Arizona Governor, Legislative Leaders Drop Plans to Place a Competing Primary System on the November 2012 Ballot

Arizona Governor Jan Brewer, and legislators, briefly considered a special session of the legislature to pass some alternate primary system and place it on the November ballot as a constitutional amendment. However, they have dropped plans to do this. See this story. The top-two initiative, assuming it qualifies, will be the only statewide ballot measure dealing with election law on the ballot.

Gallup Poll Includes Five Presidential Candidates, Finds Gary Johnson at 3%, Jill Stein at 1%, Virgil Goode Under 1%

On July 6, Gallup Polls released this poll, which includes five presidential candidates: President Obama, Mitt Romney, Gary Johnson, Jill Stein, and Virgil Goode. The poll shows support for the three minor party members as: Johnson 3%, Stein 1%, Goode under 1%. The poll did tell the respondents the party affiliation of these candidates. The poll shows President Obama at 47% and Mitt Romney at 40%.

If Gary Johnson were to poll 3% in November, and 3% in each jurisdiction, then the Libertarian Party would have met the vote test for a party to remain on the ballot, for the first time ever, in Arkansas, Connecticut, District of Columbia, Iowa, and Kentucky.

Missouri Governor Signs Ballot Access Improvement Bill

On July 6, Missouri Governor Jay Nixon signed HB 1236. The bill deletes the requirement that a petition to place a newly-qualifying party on the ballot must list that group’s presidential nominee, and must also list the group’s candidates for presidential elector.

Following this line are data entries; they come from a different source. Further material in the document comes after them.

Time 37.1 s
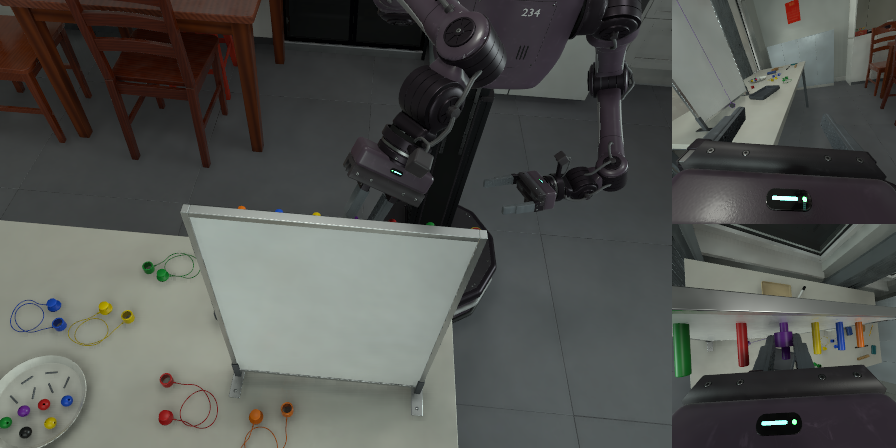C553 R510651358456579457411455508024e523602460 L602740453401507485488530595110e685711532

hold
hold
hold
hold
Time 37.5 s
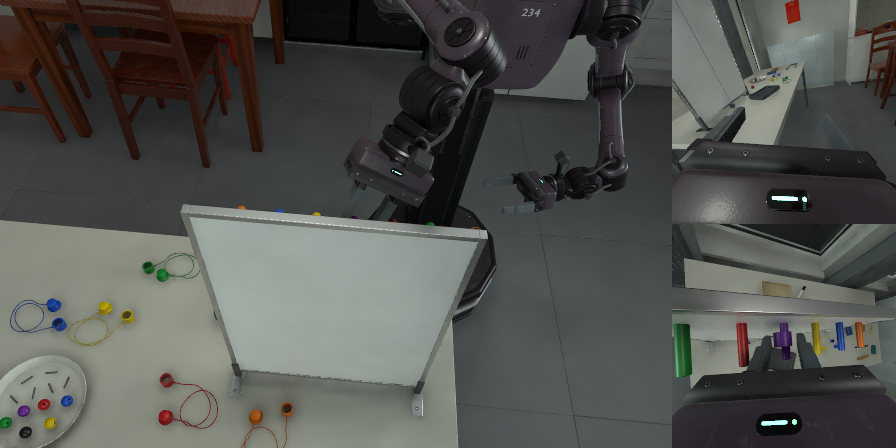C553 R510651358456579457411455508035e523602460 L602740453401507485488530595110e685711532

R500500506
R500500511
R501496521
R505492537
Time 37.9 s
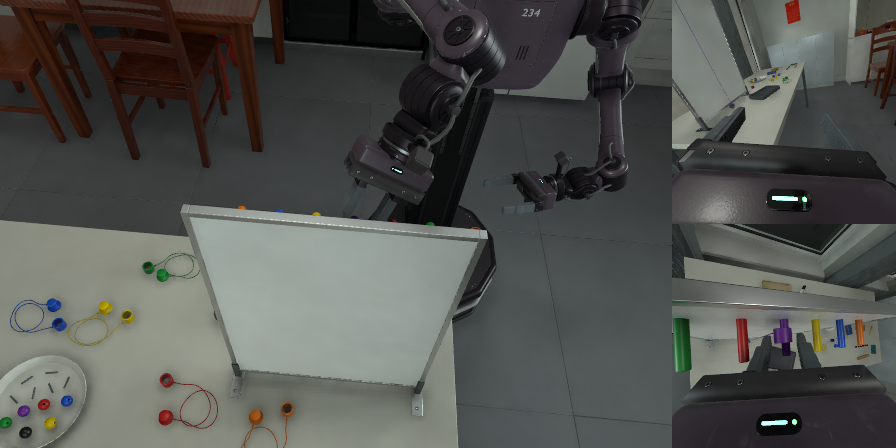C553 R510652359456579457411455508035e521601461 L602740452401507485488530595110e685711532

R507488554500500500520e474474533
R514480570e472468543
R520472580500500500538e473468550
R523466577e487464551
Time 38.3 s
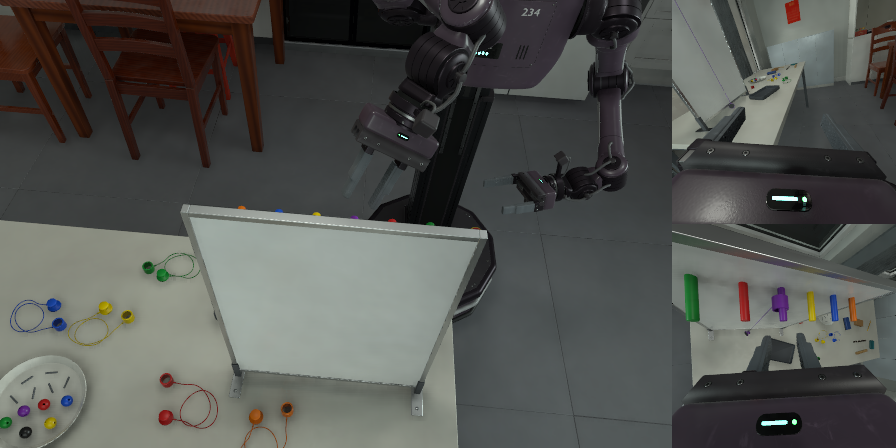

Missouri’s law had been quite irrational, until this bill was signed. The old law did not require the group’s nominees for office other than president and presidential elector to be listed on the petition. The old law was the product of a drafting error made back in 1993.

If this new law had been in effect earlier this year, it would have been helpful to Americans Elect. Americans Elect collected signatures on a petition in Missouri during 2011, but that petition didn’t list any presidential candidate, nor did it list any presidential elector candidates. Americans Elect never submitted that petition. The new law has no effect on Americans Elect in any event, since back on May 17, Americans Elect said it wouldn’t run a presidential candidate this year. Thanks to Ken Bush for the news about the Governor’s action.

California Bill, Banning Paying Registration Workers on a Per-Registration Card Basis, Did Not Pass Senate Public Safety Committee

On July 3, the California Senate Public Safety Committee did not pass AB 2058. The vote to pass it was 3-1, but the bill needed four votes to pass. This corrects an error made by this blog. The posting on the evening of July 3, saying the bill did pass, is in error. The Committee has five Democrats and two Republicans.

AB 2058 is the bill to make it illegal for registration drive workers to be paid on a per-registration card basis. The Senate Committee on Public Safety will not meet again this year, so the bill cannot pass this year, even though the Committee did authorize a reconsideration vote at some unspecified point in the future.

Senators who voted for the bill in the Senate Public Safety Committee are these three Democrats: Loni Hancock of Berkeley, Carol Liu of La Canada, and Curren Price of Inglewood. The “no” vote was cast by Joel Anderson, one of the two Republicans. Democratic Senators who did not vote are Ron Calderon of Montebello and Darrell Steinberg of Sacramento, the Senate President.